A day has gone by and my mind is still going and going and going. I have told my parents and my sister that we are expecting once again. They are very excited, surprised (I am really not sure why) but excited. Mom is already talking about quilts she is going to make. I of course told her she has to wait. I wish I didn't have this doubt but history is always on my mind. She believes it will all be ok since I now have sparky and my heart is actually beating and pumping like it is supposed to.
I am anxious to contact my doctor and tell him whats going on so he can reassure me that he will watch me carefully and for a doctor to tell me that it is going to be ok. I am thankful for this pregnancy I have a doctor who cares!!
Work has been incredibly stressful and difficult and I am worried that being pregnant is going to make it ten times worse. My boss who I would usually say is amazing has been very demanding and not very helpful.
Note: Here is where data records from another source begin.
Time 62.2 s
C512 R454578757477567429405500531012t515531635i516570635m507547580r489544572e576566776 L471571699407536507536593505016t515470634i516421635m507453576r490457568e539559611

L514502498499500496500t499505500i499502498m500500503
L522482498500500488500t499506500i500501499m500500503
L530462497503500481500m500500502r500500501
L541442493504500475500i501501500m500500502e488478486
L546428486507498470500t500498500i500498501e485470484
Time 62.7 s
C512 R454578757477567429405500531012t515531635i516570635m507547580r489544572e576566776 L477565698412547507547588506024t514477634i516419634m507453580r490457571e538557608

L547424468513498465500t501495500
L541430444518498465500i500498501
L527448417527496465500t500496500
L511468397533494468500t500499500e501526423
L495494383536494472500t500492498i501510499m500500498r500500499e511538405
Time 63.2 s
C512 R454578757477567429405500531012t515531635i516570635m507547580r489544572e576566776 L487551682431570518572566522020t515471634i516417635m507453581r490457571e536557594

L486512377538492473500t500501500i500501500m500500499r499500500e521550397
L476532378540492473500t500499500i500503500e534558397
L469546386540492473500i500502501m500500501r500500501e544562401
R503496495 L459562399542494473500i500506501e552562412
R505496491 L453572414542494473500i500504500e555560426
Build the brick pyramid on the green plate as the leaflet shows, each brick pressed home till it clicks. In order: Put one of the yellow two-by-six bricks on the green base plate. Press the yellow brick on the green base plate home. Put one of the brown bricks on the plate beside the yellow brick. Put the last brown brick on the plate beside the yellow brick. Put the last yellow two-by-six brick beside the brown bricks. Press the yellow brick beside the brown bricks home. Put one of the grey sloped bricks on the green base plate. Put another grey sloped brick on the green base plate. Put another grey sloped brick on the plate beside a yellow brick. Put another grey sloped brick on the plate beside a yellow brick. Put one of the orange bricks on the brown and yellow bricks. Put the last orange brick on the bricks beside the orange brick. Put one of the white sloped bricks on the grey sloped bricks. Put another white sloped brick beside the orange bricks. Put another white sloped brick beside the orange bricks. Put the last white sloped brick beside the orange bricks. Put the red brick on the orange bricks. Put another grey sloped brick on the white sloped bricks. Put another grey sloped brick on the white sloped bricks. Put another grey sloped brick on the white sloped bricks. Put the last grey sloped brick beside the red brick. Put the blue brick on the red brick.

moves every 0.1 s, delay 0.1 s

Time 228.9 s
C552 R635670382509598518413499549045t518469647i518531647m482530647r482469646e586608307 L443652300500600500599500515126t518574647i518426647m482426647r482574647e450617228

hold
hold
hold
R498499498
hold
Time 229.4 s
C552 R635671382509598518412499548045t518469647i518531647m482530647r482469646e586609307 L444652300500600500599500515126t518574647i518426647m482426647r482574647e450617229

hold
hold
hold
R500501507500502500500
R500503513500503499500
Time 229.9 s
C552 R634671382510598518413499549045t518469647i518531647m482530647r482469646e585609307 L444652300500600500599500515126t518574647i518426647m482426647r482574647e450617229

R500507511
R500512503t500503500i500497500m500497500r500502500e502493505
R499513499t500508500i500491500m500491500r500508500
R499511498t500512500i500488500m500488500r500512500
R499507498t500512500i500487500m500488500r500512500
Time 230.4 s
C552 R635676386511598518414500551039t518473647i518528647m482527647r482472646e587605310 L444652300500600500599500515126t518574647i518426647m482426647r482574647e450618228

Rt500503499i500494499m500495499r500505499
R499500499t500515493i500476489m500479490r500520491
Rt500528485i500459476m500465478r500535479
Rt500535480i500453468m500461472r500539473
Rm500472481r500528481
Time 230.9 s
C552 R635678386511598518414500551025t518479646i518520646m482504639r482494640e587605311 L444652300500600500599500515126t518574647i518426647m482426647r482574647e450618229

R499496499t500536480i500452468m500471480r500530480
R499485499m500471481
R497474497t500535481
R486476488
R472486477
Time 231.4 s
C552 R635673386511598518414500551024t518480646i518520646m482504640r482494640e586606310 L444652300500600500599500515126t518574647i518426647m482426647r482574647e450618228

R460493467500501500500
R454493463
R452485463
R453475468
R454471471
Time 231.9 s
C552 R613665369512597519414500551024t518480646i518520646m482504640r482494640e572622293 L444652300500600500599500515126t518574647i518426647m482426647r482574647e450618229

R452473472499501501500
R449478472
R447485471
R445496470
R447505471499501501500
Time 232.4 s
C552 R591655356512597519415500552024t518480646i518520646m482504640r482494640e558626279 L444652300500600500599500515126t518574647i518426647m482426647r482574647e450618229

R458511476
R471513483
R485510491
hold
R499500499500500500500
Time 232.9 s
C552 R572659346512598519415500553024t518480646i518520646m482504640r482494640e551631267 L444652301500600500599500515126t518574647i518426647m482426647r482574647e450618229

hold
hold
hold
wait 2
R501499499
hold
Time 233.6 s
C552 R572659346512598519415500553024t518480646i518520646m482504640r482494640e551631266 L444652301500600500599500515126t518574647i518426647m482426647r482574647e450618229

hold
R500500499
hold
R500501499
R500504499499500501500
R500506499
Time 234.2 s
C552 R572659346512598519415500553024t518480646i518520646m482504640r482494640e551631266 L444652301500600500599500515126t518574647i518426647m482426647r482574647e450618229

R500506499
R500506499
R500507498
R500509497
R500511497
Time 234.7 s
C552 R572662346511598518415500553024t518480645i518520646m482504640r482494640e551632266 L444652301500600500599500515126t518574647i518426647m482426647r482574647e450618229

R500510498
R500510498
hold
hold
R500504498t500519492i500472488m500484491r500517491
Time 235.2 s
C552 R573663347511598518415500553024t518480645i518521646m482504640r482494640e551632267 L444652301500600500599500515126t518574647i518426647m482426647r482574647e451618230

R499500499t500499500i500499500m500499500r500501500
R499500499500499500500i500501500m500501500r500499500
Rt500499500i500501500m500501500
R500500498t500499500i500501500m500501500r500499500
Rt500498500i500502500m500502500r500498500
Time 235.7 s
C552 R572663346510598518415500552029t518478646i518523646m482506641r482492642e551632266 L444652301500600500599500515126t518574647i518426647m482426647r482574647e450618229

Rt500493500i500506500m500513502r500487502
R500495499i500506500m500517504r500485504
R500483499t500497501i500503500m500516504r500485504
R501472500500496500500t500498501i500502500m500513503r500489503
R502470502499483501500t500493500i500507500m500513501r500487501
I feel like I am stuck in a hole I don't know how to get out of and pregnancy will make it harder. I just hope that she understands and lightens up a bit. I often come home exhausted and emotional and tears seem to always be streaming down my face on the drive home. I love my job but it is a hard job and right now things are harder than it has ever been. I just hope this pregnancy is a sign that things will start to look up and things will be ok.
This pregnancy is a blessing no matter how it ends. I have the chance to work harder and get things done at work to prepare, finally get more financially stable (baby= big incentive), get closer to my family, friends, and especially my husband. I dont know what is ahead of me or how this will end so I am just going to enjoy it for today and hope that third time really is a charm!